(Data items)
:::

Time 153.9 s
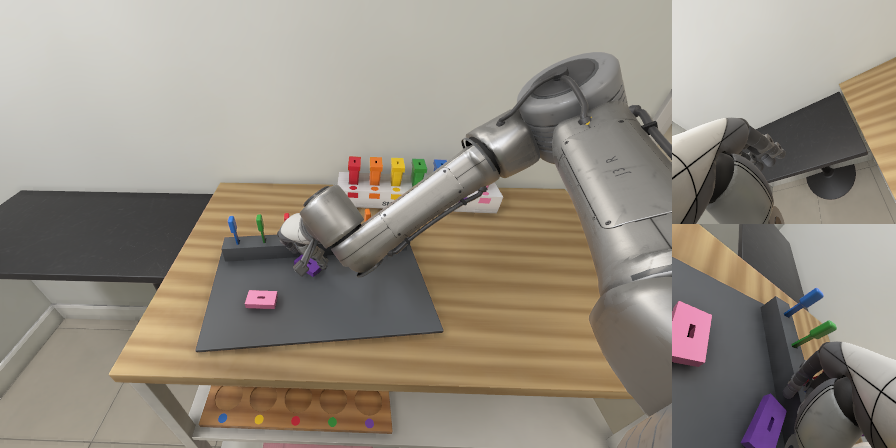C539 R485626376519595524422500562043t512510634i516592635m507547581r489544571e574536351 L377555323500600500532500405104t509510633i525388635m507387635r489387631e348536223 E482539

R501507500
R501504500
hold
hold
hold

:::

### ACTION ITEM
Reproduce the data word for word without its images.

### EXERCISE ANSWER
Time 153.9 s
C539 R485626376519595524422500562043t512510634i516592635m507547581r489544571e574536351 L377555323500600500532500405104t509510633i525388635m507387635r489387631e348536223 E482539

R501507500
R501504500
hold
hold
hold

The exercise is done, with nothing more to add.